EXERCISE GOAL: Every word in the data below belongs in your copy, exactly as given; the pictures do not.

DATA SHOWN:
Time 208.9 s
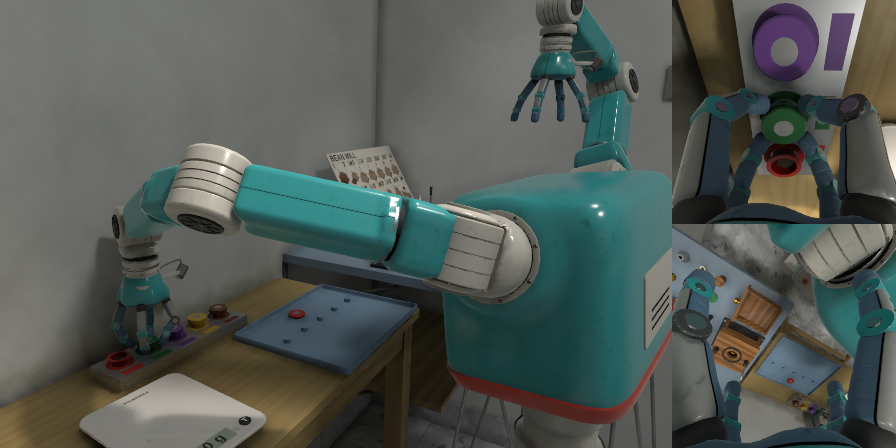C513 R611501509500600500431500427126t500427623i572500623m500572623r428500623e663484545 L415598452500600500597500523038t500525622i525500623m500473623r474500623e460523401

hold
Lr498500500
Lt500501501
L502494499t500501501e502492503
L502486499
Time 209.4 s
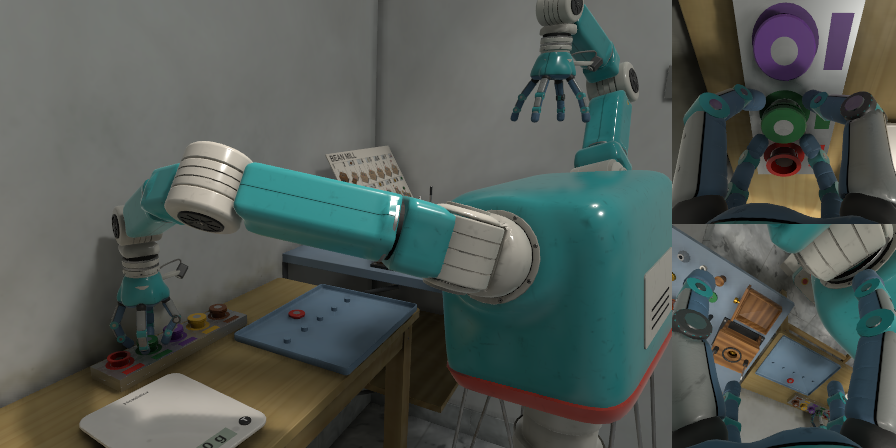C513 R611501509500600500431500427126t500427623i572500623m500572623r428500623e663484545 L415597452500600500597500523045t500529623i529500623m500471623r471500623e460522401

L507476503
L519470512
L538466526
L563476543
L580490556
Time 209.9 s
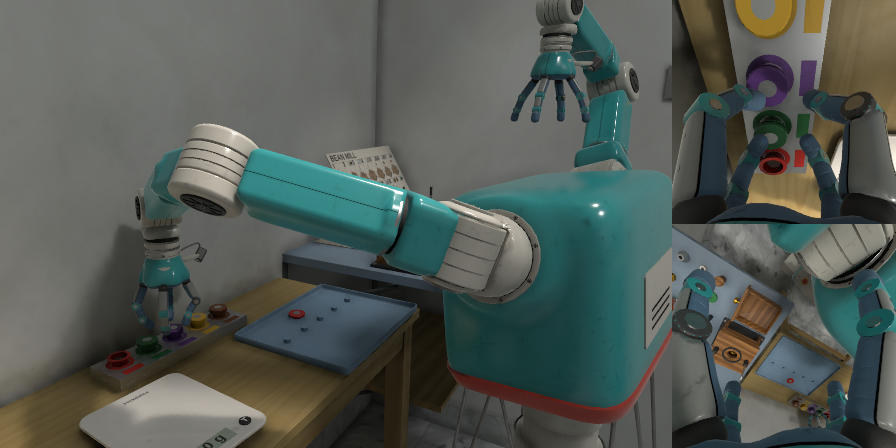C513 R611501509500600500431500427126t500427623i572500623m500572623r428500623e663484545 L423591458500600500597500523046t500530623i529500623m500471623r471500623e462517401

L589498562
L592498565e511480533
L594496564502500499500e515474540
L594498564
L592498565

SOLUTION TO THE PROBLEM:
Time 208.9 s
C513 R611501509500600500431500427126t500427623i572500623m500572623r428500623e663484545 L415598452500600500597500523038t500525622i525500623m500473623r474500623e460523401

hold
Lr498500500
Lt500501501
L502494499t500501501e502492503
L502486499
Time 209.4 s
C513 R611501509500600500431500427126t500427623i572500623m500572623r428500623e663484545 L415597452500600500597500523045t500529623i529500623m500471623r471500623e460522401

L507476503
L519470512
L538466526
L563476543
L580490556
Time 209.9 s
C513 R611501509500600500431500427126t500427623i572500623m500572623r428500623e663484545 L423591458500600500597500523046t500530623i529500623m500471623r471500623e462517401

L589498562
L592498565e511480533
L594496564502500499500e515474540
L594498564
L592498565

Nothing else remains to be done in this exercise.